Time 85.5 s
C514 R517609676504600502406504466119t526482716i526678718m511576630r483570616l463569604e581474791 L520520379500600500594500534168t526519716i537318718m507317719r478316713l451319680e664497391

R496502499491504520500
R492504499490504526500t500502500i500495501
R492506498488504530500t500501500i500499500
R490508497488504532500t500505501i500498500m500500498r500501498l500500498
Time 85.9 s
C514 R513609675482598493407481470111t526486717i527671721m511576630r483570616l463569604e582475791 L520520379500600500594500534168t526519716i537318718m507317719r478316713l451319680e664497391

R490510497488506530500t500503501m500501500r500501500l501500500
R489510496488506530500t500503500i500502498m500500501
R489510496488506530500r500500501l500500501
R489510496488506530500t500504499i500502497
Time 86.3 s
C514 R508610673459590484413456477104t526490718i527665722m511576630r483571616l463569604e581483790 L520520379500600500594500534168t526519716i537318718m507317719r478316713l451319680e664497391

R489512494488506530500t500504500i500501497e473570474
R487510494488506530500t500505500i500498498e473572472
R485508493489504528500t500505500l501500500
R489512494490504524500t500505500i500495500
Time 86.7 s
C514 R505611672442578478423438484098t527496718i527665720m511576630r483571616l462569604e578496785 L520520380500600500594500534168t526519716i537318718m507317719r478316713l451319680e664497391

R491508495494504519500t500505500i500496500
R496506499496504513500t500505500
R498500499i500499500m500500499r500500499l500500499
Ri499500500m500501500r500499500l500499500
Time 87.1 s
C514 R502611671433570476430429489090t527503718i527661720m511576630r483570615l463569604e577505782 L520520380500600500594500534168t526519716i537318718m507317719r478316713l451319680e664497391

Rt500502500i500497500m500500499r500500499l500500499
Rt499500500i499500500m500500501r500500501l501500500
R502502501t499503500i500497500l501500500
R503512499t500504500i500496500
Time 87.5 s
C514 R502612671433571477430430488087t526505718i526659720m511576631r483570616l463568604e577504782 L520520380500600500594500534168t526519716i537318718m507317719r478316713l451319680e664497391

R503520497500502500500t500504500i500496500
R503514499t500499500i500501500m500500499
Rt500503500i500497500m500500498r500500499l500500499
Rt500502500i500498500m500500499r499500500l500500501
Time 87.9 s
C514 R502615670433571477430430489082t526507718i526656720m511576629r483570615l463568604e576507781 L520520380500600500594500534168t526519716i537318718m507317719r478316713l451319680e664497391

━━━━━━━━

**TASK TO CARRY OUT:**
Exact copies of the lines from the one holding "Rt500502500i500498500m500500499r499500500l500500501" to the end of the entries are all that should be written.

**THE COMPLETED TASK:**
Rt500502500i500498500m500500499r499500500l500500501
Time 87.9 s
C514 R502615670433571477430430489082t526507718i526656720m511576629r483570615l463568604e576507781 L520520380500600500594500534168t526519716i537318718m507317719r478316713l451319680e664497391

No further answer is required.